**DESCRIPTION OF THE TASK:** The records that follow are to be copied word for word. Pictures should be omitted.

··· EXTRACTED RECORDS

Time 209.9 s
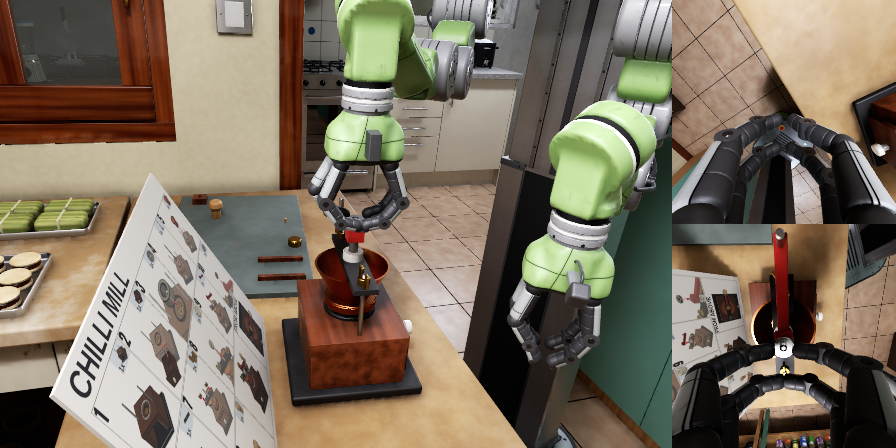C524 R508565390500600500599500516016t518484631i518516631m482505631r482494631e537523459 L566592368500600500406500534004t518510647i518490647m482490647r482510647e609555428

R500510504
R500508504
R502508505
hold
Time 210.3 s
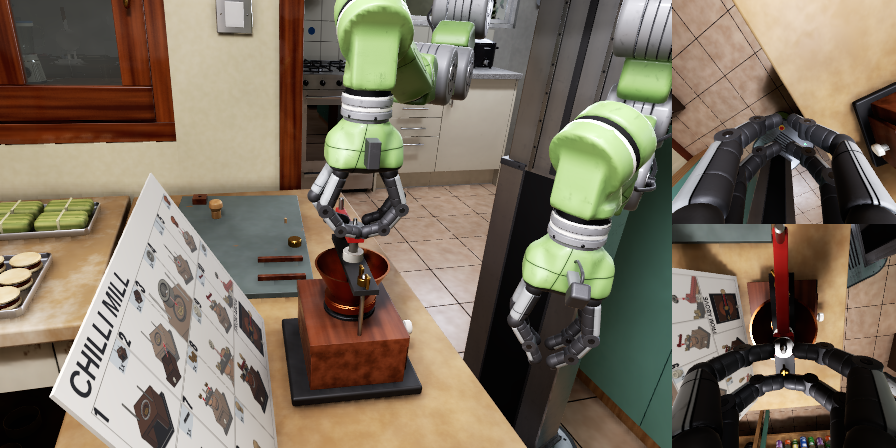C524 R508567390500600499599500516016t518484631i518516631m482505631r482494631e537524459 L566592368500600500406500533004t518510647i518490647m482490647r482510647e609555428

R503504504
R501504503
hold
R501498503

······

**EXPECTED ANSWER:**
Time 209.9 s
C524 R508565390500600500599500516016t518484631i518516631m482505631r482494631e537523459 L566592368500600500406500534004t518510647i518490647m482490647r482510647e609555428

R500510504
R500508504
R502508505
hold
Time 210.3 s
C524 R508567390500600499599500516016t518484631i518516631m482505631r482494631e537524459 L566592368500600500406500533004t518510647i518490647m482490647r482510647e609555428

R503504504
R501504503
hold
R501498503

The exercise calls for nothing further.